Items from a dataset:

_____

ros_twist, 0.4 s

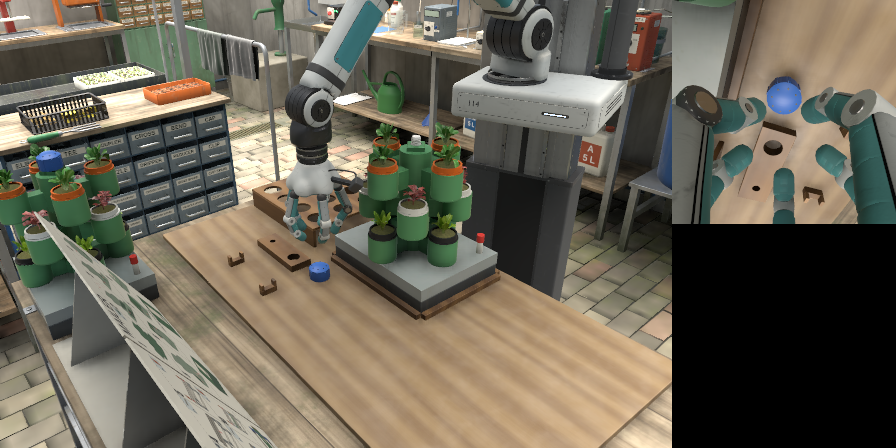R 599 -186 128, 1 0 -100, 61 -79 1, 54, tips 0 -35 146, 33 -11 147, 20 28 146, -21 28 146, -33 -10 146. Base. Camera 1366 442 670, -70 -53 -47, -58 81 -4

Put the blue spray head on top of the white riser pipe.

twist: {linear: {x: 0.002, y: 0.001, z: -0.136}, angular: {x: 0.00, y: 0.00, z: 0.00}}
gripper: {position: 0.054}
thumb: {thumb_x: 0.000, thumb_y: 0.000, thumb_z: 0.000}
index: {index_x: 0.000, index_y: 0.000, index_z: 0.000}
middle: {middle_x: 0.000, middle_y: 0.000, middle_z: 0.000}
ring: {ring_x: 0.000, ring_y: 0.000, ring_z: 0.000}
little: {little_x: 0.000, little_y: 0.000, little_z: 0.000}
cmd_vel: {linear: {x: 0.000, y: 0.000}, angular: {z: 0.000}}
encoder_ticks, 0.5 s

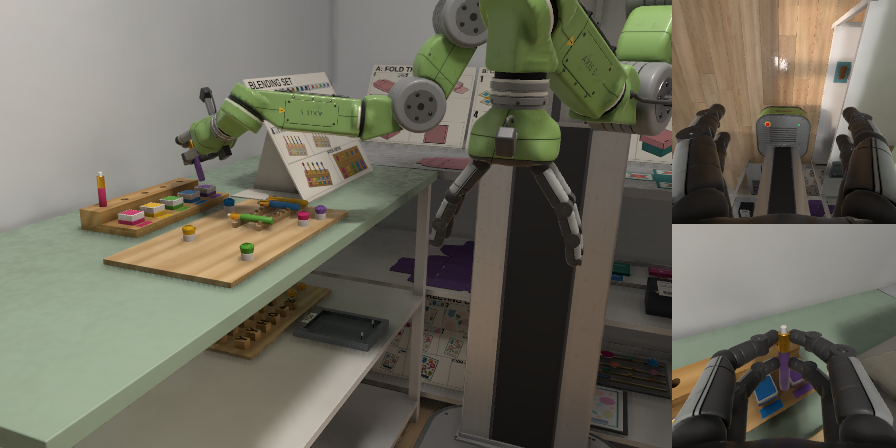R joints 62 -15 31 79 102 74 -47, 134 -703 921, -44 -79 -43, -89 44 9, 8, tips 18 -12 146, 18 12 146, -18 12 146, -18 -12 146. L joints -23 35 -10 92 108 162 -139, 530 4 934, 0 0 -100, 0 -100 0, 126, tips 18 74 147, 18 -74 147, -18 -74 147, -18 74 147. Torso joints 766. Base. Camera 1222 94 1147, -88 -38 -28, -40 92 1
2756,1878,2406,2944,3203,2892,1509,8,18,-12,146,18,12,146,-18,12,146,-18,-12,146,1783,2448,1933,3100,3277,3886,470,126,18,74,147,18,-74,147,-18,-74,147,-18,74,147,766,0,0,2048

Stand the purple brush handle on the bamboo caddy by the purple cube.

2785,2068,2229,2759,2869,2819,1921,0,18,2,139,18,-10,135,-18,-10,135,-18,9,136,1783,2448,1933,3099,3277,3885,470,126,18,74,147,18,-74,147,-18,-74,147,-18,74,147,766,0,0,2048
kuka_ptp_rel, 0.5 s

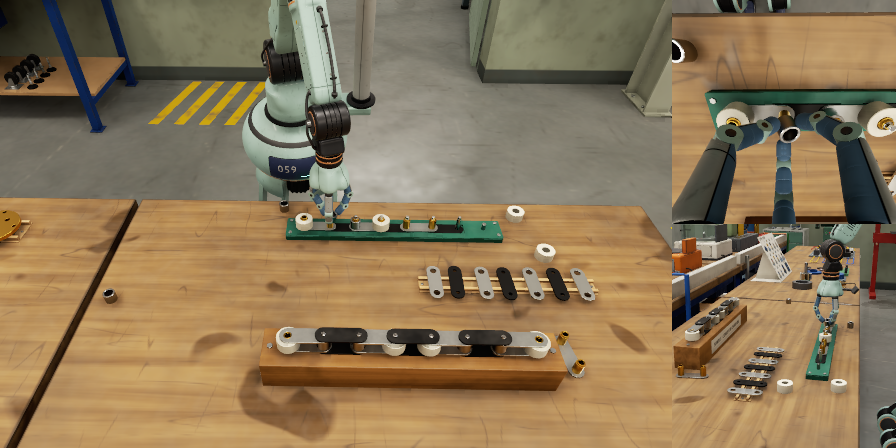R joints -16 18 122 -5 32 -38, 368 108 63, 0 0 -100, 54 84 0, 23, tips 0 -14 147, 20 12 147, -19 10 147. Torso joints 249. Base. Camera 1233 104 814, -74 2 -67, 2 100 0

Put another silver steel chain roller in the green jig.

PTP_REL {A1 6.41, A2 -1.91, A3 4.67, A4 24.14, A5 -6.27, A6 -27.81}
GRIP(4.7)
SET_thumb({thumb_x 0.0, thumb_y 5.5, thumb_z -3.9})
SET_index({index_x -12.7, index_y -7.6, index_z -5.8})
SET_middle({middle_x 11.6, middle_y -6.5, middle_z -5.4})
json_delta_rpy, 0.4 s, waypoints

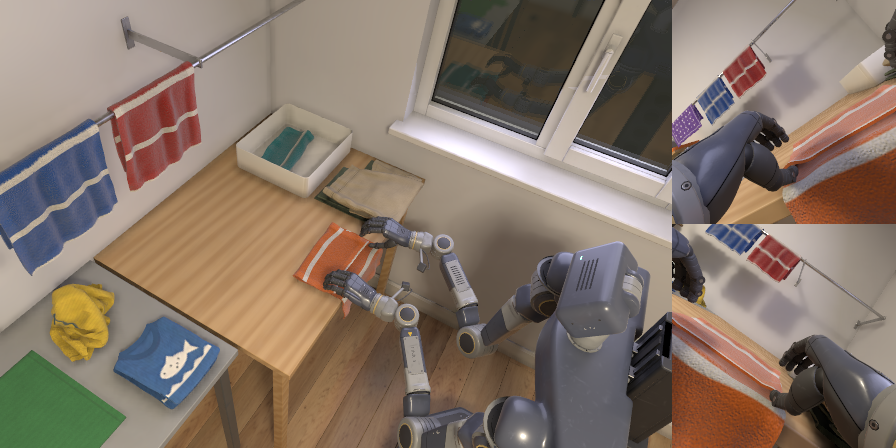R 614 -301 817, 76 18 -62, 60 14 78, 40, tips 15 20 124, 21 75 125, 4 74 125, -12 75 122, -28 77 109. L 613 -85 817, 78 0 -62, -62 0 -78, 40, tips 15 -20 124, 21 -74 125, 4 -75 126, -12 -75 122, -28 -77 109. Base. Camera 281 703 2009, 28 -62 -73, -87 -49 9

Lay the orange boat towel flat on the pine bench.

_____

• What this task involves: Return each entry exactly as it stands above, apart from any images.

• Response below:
ros_twist, 0.4 s

R 599 -186 128, 1 0 -100, 61 -79 1, 54, tips 0 -35 146, 33 -11 147, 20 28 146, -21 28 146, -33 -10 146. Base. Camera 1366 442 670, -70 -53 -47, -58 81 -4

Put the blue spray head on top of the white riser pipe.

twist: {linear: {x: 0.002, y: 0.001, z: -0.136}, angular: {x: 0.00, y: 0.00, z: 0.00}}
gripper: {position: 0.054}
thumb: {thumb_x: 0.000, thumb_y: 0.000, thumb_z: 0.000}
index: {index_x: 0.000, index_y: 0.000, index_z: 0.000}
middle: {middle_x: 0.000, middle_y: 0.000, middle_z: 0.000}
ring: {ring_x: 0.000, ring_y: 0.000, ring_z: 0.000}
little: {little_x: 0.000, little_y: 0.000, little_z: 0.000}
cmd_vel: {linear: {x: 0.000, y: 0.000}, angular: {z: 0.000}}
encoder_ticks, 0.5 s

R joints 62 -15 31 79 102 74 -47, 134 -703 921, -44 -79 -43, -89 44 9, 8, tips 18 -12 146, 18 12 146, -18 12 146, -18 -12 146. L joints -23 35 -10 92 108 162 -139, 530 4 934, 0 0 -100, 0 -100 0, 126, tips 18 74 147, 18 -74 147, -18 -74 147, -18 74 147. Torso joints 766. Base. Camera 1222 94 1147, -88 -38 -28, -40 92 1
2756,1878,2406,2944,3203,2892,1509,8,18,-12,146,18,12,146,-18,12,146,-18,-12,146,1783,2448,1933,3100,3277,3886,470,126,18,74,147,18,-74,147,-18,-74,147,-18,74,147,766,0,0,2048

Stand the purple brush handle on the bamboo caddy by the purple cube.

2785,2068,2229,2759,2869,2819,1921,0,18,2,139,18,-10,135,-18,-10,135,-18,9,136,1783,2448,1933,3099,3277,3885,470,126,18,74,147,18,-74,147,-18,-74,147,-18,74,147,766,0,0,2048
kuka_ptp_rel, 0.5 s

R joints -16 18 122 -5 32 -38, 368 108 63, 0 0 -100, 54 84 0, 23, tips 0 -14 147, 20 12 147, -19 10 147. Torso joints 249. Base. Camera 1233 104 814, -74 2 -67, 2 100 0

Put another silver steel chain roller in the green jig.

PTP_REL {A1 6.41, A2 -1.91, A3 4.67, A4 24.14, A5 -6.27, A6 -27.81}
GRIP(4.7)
SET_thumb({thumb_x 0.0, thumb_y 5.5, thumb_z -3.9})
SET_index({index_x -12.7, index_y -7.6, index_z -5.8})
SET_middle({middle_x 11.6, middle_y -6.5, middle_z -5.4})
json_delta_rpy, 0.4 s, waypoints

R 614 -301 817, 76 18 -62, 60 14 78, 40, tips 15 20 124, 21 75 125, 4 74 125, -12 75 122, -28 77 109. L 613 -85 817, 78 0 -62, -62 0 -78, 40, tips 15 -20 124, 21 -74 125, 4 -75 126, -12 -75 122, -28 -77 109. Base. Camera 281 703 2009, 28 -62 -73, -87 -49 9

Lay the orange boat towel flat on the pine bench.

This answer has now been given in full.